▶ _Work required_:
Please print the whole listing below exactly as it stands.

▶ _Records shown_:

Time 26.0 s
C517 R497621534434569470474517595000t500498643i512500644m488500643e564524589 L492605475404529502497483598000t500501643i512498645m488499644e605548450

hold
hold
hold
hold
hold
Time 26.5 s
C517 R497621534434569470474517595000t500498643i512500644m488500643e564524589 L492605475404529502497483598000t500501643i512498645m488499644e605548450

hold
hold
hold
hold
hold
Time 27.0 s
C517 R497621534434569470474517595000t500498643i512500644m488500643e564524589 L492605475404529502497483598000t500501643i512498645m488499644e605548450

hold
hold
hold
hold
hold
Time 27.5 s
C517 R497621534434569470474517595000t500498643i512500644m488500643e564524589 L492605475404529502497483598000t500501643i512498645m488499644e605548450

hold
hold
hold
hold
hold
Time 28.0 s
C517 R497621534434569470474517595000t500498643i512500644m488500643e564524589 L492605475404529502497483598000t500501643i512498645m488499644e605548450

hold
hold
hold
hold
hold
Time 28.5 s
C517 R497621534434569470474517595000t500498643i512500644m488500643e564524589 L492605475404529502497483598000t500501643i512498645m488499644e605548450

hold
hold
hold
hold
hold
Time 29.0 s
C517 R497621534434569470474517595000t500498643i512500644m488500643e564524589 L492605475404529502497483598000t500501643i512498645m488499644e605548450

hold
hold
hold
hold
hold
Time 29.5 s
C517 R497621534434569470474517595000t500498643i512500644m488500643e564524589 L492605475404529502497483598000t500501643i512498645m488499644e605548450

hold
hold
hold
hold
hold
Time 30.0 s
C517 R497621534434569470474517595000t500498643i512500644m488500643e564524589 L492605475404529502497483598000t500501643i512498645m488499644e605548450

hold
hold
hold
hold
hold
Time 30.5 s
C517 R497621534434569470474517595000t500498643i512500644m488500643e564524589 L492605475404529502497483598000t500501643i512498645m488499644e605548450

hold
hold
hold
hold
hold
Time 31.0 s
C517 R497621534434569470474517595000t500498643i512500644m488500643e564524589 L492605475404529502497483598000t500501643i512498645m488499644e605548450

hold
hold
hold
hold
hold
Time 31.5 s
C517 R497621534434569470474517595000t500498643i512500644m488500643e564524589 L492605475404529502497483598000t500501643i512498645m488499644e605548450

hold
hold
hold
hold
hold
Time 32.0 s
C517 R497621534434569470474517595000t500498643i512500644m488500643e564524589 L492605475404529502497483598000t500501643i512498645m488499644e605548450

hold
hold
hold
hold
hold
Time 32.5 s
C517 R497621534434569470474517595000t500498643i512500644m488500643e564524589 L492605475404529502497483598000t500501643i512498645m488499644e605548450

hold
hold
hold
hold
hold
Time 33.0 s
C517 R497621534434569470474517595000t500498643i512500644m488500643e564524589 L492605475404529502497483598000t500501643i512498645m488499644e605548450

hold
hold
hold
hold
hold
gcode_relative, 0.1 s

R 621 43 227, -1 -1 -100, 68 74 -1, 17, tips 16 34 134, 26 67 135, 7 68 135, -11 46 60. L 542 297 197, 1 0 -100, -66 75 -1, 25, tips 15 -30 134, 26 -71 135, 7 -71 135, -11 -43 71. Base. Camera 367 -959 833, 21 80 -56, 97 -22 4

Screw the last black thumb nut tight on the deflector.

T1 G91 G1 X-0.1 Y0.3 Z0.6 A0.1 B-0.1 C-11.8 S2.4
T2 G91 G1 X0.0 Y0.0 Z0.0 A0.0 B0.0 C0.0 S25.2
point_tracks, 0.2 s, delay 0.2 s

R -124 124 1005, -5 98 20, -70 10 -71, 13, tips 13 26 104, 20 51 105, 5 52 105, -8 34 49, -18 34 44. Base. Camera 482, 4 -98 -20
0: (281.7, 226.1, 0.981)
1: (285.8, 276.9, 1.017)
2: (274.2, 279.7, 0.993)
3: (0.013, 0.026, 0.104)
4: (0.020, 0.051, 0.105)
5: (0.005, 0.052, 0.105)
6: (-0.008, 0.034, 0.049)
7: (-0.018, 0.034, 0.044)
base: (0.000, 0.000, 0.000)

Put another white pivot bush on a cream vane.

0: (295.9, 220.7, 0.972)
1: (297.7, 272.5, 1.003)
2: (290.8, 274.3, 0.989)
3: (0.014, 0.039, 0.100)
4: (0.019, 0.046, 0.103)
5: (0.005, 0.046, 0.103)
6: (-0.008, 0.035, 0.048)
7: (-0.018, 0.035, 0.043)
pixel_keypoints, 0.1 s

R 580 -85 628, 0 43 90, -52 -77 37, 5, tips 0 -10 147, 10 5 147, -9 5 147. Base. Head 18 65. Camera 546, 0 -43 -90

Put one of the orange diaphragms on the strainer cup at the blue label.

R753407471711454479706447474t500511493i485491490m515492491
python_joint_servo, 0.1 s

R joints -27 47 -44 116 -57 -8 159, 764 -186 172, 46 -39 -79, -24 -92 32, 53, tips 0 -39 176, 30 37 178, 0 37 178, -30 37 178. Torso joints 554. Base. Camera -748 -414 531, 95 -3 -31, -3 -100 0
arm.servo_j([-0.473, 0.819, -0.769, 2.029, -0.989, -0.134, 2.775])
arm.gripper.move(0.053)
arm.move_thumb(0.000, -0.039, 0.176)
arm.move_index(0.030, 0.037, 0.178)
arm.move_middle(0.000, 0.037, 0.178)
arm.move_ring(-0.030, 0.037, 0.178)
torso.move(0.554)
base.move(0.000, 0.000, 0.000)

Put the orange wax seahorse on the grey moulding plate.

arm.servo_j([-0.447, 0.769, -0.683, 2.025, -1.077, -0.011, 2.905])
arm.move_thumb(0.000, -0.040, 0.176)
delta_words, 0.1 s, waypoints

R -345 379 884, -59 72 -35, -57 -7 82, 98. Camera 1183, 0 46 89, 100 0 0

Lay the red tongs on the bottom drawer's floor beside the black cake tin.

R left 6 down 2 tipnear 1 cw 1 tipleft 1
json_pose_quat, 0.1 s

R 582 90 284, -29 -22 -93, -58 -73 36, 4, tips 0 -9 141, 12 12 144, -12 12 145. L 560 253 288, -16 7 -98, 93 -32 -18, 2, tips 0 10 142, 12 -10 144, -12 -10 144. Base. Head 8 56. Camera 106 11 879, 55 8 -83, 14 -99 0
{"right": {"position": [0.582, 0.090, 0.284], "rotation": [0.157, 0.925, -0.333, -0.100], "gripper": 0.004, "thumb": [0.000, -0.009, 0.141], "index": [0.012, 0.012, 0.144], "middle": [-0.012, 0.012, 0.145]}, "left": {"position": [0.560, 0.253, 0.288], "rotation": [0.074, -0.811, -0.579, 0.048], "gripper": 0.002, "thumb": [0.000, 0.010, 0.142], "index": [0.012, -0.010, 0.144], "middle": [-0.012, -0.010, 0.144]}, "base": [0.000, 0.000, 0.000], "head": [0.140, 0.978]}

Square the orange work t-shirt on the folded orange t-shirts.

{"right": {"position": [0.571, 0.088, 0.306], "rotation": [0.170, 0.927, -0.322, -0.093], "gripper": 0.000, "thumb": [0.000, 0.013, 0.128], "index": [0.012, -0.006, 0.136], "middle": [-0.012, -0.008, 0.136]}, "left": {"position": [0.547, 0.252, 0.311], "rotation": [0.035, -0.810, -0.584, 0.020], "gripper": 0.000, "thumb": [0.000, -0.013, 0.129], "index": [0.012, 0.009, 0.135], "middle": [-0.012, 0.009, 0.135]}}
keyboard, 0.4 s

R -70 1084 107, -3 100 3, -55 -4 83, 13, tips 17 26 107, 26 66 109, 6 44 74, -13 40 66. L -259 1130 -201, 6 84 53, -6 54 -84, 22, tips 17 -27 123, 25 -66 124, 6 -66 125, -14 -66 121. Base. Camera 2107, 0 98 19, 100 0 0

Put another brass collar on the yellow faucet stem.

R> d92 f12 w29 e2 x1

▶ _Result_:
Time 26.0 s
C517 R497621534434569470474517595000t500498643i512500644m488500643e564524589 L492605475404529502497483598000t500501643i512498645m488499644e605548450

hold
hold
hold
hold
hold
Time 26.5 s
C517 R497621534434569470474517595000t500498643i512500644m488500643e564524589 L492605475404529502497483598000t500501643i512498645m488499644e605548450

hold
hold
hold
hold
hold
Time 27.0 s
C517 R497621534434569470474517595000t500498643i512500644m488500643e564524589 L492605475404529502497483598000t500501643i512498645m488499644e605548450

hold
hold
hold
hold
hold
Time 27.5 s
C517 R497621534434569470474517595000t500498643i512500644m488500643e564524589 L492605475404529502497483598000t500501643i512498645m488499644e605548450

hold
hold
hold
hold
hold
Time 28.0 s
C517 R497621534434569470474517595000t500498643i512500644m488500643e564524589 L492605475404529502497483598000t500501643i512498645m488499644e605548450

hold
hold
hold
hold
hold
Time 28.5 s
C517 R497621534434569470474517595000t500498643i512500644m488500643e564524589 L492605475404529502497483598000t500501643i512498645m488499644e605548450

hold
hold
hold
hold
hold
Time 29.0 s
C517 R497621534434569470474517595000t500498643i512500644m488500643e564524589 L492605475404529502497483598000t500501643i512498645m488499644e605548450

hold
hold
hold
hold
hold
Time 29.5 s
C517 R497621534434569470474517595000t500498643i512500644m488500643e564524589 L492605475404529502497483598000t500501643i512498645m488499644e605548450

hold
hold
hold
hold
hold
Time 30.0 s
C517 R497621534434569470474517595000t500498643i512500644m488500643e564524589 L492605475404529502497483598000t500501643i512498645m488499644e605548450

hold
hold
hold
hold
hold
Time 30.5 s
C517 R497621534434569470474517595000t500498643i512500644m488500643e564524589 L492605475404529502497483598000t500501643i512498645m488499644e605548450

hold
hold
hold
hold
hold
Time 31.0 s
C517 R497621534434569470474517595000t500498643i512500644m488500643e564524589 L492605475404529502497483598000t500501643i512498645m488499644e605548450

hold
hold
hold
hold
hold
Time 31.5 s
C517 R497621534434569470474517595000t500498643i512500644m488500643e564524589 L492605475404529502497483598000t500501643i512498645m488499644e605548450

hold
hold
hold
hold
hold
Time 32.0 s
C517 R497621534434569470474517595000t500498643i512500644m488500643e564524589 L492605475404529502497483598000t500501643i512498645m488499644e605548450

hold
hold
hold
hold
hold
Time 32.5 s
C517 R497621534434569470474517595000t500498643i512500644m488500643e564524589 L492605475404529502497483598000t500501643i512498645m488499644e605548450

hold
hold
hold
hold
hold
Time 33.0 s
C517 R497621534434569470474517595000t500498643i512500644m488500643e564524589 L492605475404529502497483598000t500501643i512498645m488499644e605548450

hold
hold
hold
hold
hold
gcode_relative, 0.1 s

R 621 43 227, -1 -1 -100, 68 74 -1, 17, tips 16 34 134, 26 67 135, 7 68 135, -11 46 60. L 542 297 197, 1 0 -100, -66 75 -1, 25, tips 15 -30 134, 26 -71 135, 7 -71 135, -11 -43 71. Base. Camera 367 -959 833, 21 80 -56, 97 -22 4

Screw the last black thumb nut tight on the deflector.

T1 G91 G1 X-0.1 Y0.3 Z0.6 A0.1 B-0.1 C-11.8 S2.4
T2 G91 G1 X0.0 Y0.0 Z0.0 A0.0 B0.0 C0.0 S25.2
point_tracks, 0.2 s, delay 0.2 s

R -124 124 1005, -5 98 20, -70 10 -71, 13, tips 13 26 104, 20 51 105, 5 52 105, -8 34 49, -18 34 44. Base. Camera 482, 4 -98 -20
0: (281.7, 226.1, 0.981)
1: (285.8, 276.9, 1.017)
2: (274.2, 279.7, 0.993)
3: (0.013, 0.026, 0.104)
4: (0.020, 0.051, 0.105)
5: (0.005, 0.052, 0.105)
6: (-0.008, 0.034, 0.049)
7: (-0.018, 0.034, 0.044)
base: (0.000, 0.000, 0.000)

Put another white pivot bush on a cream vane.

0: (295.9, 220.7, 0.972)
1: (297.7, 272.5, 1.003)
2: (290.8, 274.3, 0.989)
3: (0.014, 0.039, 0.100)
4: (0.019, 0.046, 0.103)
5: (0.005, 0.046, 0.103)
6: (-0.008, 0.035, 0.048)
7: (-0.018, 0.035, 0.043)
pixel_keypoints, 0.1 s

R 580 -85 628, 0 43 90, -52 -77 37, 5, tips 0 -10 147, 10 5 147, -9 5 147. Base. Head 18 65. Camera 546, 0 -43 -90

Put one of the orange diaphragms on the strainer cup at the blue label.

R753407471711454479706447474t500511493i485491490m515492491
python_joint_servo, 0.1 s

R joints -27 47 -44 116 -57 -8 159, 764 -186 172, 46 -39 -79, -24 -92 32, 53, tips 0 -39 176, 30 37 178, 0 37 178, -30 37 178. Torso joints 554. Base. Camera -748 -414 531, 95 -3 -31, -3 -100 0
arm.servo_j([-0.473, 0.819, -0.769, 2.029, -0.989, -0.134, 2.775])
arm.gripper.move(0.053)
arm.move_thumb(0.000, -0.039, 0.176)
arm.move_index(0.030, 0.037, 0.178)
arm.move_middle(0.000, 0.037, 0.178)
arm.move_ring(-0.030, 0.037, 0.178)
torso.move(0.554)
base.move(0.000, 0.000, 0.000)

Put the orange wax seahorse on the grey moulding plate.

arm.servo_j([-0.447, 0.769, -0.683, 2.025, -1.077, -0.011, 2.905])
arm.move_thumb(0.000, -0.040, 0.176)
delta_words, 0.1 s, waypoints

R -345 379 884, -59 72 -35, -57 -7 82, 98. Camera 1183, 0 46 89, 100 0 0

Lay the red tongs on the bottom drawer's floor beside the black cake tin.

R left 6 down 2 tipnear 1 cw 1 tipleft 1
json_pose_quat, 0.1 s

R 582 90 284, -29 -22 -93, -58 -73 36, 4, tips 0 -9 141, 12 12 144, -12 12 145. L 560 253 288, -16 7 -98, 93 -32 -18, 2, tips 0 10 142, 12 -10 144, -12 -10 144. Base. Head 8 56. Camera 106 11 879, 55 8 -83, 14 -99 0
{"right": {"position": [0.582, 0.090, 0.284], "rotation": [0.157, 0.925, -0.333, -0.100], "gripper": 0.004, "thumb": [0.000, -0.009, 0.141], "index": [0.012, 0.012, 0.144], "middle": [-0.012, 0.012, 0.145]}, "left": {"position": [0.560, 0.253, 0.288], "rotation": [0.074, -0.811, -0.579, 0.048], "gripper": 0.002, "thumb": [0.000, 0.010, 0.142], "index": [0.012, -0.010, 0.144], "middle": [-0.012, -0.010, 0.144]}, "base": [0.000, 0.000, 0.000], "head": [0.140, 0.978]}

Square the orange work t-shirt on the folded orange t-shirts.

{"right": {"position": [0.571, 0.088, 0.306], "rotation": [0.170, 0.927, -0.322, -0.093], "gripper": 0.000, "thumb": [0.000, 0.013, 0.128], "index": [0.012, -0.006, 0.136], "middle": [-0.012, -0.008, 0.136]}, "left": {"position": [0.547, 0.252, 0.311], "rotation": [0.035, -0.810, -0.584, 0.020], "gripper": 0.000, "thumb": [0.000, -0.013, 0.129], "index": [0.012, 0.009, 0.135], "middle": [-0.012, 0.009, 0.135]}}
keyboard, 0.4 s

R -70 1084 107, -3 100 3, -55 -4 83, 13, tips 17 26 107, 26 66 109, 6 44 74, -13 40 66. L -259 1130 -201, 6 84 53, -6 54 -84, 22, tips 17 -27 123, 25 -66 124, 6 -66 125, -14 -66 121. Base. Camera 2107, 0 98 19, 100 0 0

Put another brass collar on the yellow faucet stem.

R> d92 f12 w29 e2 x1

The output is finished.